Сцена из спектакля театра Образцова «Турандот»

Для одних он – гениальный артист, для других – гениальный режиссер, для третьих – вздорный старик, которого сделала советская власть, для четвертых дело вообще не в театре и Образцов – лучший в мире знаток голубей.

Он – голубятник отчаянный, у него на даче была роскошная голубятня, многоэтажная. И голуби уникальные. Он их сам приобретал. Когда он появлялся на Птичьем рынке, все знали, что Владимирыч пришел и туфту ему уже не продашь, потому что он сам лучше всех разбирается. Правда, в последние годы у него началась аллергия на голубиный пух. Он над этим шутил. Когда на дачу съезжались гости – а обычно много народу собиралось, он очень гостеприимный был, – Образцов говорил: «Хотите, фокус покажу?» Брал градусник, мерял температуру – вот смотрите, 36,6. Потом поднимался на голубятню, стоял там две-три минуты, и когда возвращался, температура была 38,2. Аллергия… Но он очень любил такие «фокусы». У себя в квартире он собрал роскошную коллекцию – живопись, куклы, какие-то странные вещи… Он очень любил странные вещи, они могли быть очень дорогими либо с блошиного рынка. Например, бутылка, с виду как водочная. Гости приходили, бутылку эту выпивали до дна, потом ее запирали в шкаф, а наутро в ней возникало 50 грамм.

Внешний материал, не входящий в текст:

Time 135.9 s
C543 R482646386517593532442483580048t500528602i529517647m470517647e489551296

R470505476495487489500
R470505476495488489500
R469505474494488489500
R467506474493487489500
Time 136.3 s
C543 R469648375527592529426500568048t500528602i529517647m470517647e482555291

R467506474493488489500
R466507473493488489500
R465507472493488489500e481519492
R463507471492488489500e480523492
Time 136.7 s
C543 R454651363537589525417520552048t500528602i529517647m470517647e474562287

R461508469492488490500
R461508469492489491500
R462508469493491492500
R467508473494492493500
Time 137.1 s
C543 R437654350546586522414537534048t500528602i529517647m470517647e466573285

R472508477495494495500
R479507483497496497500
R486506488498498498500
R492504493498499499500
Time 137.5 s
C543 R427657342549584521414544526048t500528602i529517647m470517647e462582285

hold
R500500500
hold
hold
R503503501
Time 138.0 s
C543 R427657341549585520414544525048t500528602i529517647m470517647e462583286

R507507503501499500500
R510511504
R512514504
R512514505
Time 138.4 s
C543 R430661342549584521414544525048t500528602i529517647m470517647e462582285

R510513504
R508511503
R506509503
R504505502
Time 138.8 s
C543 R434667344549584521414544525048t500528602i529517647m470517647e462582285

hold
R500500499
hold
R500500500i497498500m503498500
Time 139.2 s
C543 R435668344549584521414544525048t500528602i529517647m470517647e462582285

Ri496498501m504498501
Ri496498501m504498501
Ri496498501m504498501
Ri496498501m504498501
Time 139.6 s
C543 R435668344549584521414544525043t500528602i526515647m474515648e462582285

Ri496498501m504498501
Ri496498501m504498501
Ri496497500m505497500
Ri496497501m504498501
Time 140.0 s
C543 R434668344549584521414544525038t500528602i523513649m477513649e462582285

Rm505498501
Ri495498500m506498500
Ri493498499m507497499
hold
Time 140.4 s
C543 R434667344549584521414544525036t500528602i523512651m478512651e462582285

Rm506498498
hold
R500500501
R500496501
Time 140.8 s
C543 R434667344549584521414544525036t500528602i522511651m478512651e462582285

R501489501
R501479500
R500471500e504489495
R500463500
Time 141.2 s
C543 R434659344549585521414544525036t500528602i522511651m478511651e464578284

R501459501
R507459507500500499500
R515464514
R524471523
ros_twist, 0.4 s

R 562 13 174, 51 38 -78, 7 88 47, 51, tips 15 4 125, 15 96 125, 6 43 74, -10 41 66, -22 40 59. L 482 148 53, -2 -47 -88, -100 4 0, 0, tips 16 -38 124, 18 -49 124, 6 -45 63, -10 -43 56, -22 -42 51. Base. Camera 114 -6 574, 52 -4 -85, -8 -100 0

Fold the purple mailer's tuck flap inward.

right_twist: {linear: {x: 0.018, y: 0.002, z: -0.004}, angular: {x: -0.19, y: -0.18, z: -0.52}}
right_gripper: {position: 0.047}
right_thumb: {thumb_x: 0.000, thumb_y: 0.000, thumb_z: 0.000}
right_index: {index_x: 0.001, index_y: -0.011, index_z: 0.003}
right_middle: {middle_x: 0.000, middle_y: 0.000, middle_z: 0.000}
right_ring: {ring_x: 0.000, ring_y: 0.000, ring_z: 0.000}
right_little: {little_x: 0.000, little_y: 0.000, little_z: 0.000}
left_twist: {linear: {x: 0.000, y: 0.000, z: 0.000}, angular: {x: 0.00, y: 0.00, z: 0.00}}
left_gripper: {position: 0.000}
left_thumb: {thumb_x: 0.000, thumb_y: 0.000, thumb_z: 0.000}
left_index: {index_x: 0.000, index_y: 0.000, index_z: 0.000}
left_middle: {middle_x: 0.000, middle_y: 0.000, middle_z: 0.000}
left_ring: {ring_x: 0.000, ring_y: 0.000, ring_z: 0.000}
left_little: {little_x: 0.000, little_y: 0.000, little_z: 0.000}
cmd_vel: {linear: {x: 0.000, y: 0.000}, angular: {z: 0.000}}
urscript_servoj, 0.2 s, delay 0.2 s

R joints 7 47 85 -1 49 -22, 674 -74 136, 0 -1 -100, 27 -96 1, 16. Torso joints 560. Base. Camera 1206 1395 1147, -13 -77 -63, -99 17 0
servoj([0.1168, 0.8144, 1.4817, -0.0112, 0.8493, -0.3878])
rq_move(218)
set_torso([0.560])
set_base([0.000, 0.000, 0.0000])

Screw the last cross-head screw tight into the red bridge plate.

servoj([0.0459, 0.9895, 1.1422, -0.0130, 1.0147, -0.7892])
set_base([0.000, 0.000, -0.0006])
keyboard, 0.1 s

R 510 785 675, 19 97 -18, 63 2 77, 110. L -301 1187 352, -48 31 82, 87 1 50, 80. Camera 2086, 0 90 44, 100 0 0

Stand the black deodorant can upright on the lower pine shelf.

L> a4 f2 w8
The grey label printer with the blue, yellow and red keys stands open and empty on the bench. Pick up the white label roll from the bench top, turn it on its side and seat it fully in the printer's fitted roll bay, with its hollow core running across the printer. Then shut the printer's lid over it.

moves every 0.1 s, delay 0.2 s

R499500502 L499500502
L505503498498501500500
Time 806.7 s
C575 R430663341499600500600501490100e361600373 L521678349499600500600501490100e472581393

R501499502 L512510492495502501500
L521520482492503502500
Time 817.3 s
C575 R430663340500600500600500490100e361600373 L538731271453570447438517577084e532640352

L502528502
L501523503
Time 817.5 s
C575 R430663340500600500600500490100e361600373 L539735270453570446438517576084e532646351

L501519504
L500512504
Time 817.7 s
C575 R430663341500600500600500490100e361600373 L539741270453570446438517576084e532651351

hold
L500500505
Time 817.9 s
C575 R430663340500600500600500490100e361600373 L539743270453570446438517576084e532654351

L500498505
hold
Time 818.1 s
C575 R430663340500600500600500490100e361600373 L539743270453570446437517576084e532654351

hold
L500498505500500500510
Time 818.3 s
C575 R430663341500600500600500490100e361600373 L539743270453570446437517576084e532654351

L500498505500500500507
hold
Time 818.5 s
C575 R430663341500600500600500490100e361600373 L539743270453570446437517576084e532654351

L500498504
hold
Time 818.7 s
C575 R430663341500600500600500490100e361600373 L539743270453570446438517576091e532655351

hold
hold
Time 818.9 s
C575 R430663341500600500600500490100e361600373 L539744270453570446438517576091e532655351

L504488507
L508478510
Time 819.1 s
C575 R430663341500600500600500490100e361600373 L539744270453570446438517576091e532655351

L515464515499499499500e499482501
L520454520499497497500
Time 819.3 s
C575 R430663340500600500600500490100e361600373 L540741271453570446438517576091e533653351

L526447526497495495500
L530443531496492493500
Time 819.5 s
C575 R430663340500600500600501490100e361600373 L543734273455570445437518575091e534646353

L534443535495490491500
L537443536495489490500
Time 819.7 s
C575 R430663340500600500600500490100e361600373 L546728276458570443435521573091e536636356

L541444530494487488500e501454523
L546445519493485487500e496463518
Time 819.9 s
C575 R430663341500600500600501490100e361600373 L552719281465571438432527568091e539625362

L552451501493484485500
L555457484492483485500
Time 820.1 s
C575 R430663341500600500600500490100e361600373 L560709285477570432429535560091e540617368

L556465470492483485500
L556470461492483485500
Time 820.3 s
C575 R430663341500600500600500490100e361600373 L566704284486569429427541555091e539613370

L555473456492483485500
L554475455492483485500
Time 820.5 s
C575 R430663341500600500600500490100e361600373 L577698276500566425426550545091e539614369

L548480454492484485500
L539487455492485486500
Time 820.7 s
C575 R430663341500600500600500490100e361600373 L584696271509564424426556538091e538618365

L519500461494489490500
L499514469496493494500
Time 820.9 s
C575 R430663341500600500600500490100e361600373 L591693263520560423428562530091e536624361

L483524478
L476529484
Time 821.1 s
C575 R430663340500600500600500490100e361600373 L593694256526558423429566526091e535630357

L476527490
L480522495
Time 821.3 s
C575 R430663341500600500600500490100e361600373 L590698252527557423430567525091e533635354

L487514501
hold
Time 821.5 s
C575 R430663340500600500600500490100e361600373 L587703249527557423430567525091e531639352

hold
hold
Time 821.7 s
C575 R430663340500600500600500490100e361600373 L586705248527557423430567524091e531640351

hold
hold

– Как у него это получалось, расскажите?

– Ну, это такой фокус, долго объяснять…. Много вещей он привозил из-за границы, не было на свете такой страны, которую он не посетил бы, да еще и несколько раз.

– Какие-то из этих вещей попадали в знаменитый музей ГАЦТК?

– В музей попадало то, что люди сами приносили в театр, либо они дарились или приобретались, когда театр ездил по миру. Конечно, все это отбирал сам Образцов. А дома – его личная коллекция. Каждая вещь напоминает о каком-то событии, достаточно серьезном в жизни Образцова, его театра, страны, мира. Во время встречи лидеров трех держав в Тегеране в 1943 году он тоже летал в Иран со своими сольными концертами – и оттуда там есть вещи. Я очень рад, что музей-квартира Образцова работает и сейчас, коллекция сохранена.

Сцена из спектакля театра Образцова «Необыкновенный концерт»

– Как вообще удалось создать единственный кукольный театр, который проецировался на всю страну?

– С одной стороны, дело, безусловно, в самой личности Образцова. С другой – ничего такого не могло случиться без той социальной системы и государства, которое тогда существовало.

– Нужен был флагман?

– Безусловно. Должен быть центральный театр, на который все равняются. Может быть, некоторые считают создание такого театра стремлением партии и правительства, и, возможно, это так. Но я, например, знаю, что когда в 1928 году собралась конференция руководителей театров кукол СССР, человек 20–25, и там было решено, что нужна какая-то центральная лаборатория, которая бы делала спектакли, которые можно дублировать в других театрах. Ведь сама профессия была по сути новой – профессиональный театр кукол возник в России в 1916 году. Тогда было несколько крупнейших режиссеров-кукольников – например, Домени, Нина Ефимова…

– Иван Зайцев, последний петрушечник и первый заслуженный артист из кукольников…

– Ну, Иван Афиногенович был уличным кукольником, а это немного не то. Так вот, решали, кто станет руководить этой центральной лабораторией? Естественно, многие считали – или Домени, или Ефимова, потому что они мастера. Образцову же тогда было 28 лет, он считался довольно известным артистом музыкальной студии МХТ, работал на эстраде, в том числе и с куклами, однако к театру он не имел никакого отношения.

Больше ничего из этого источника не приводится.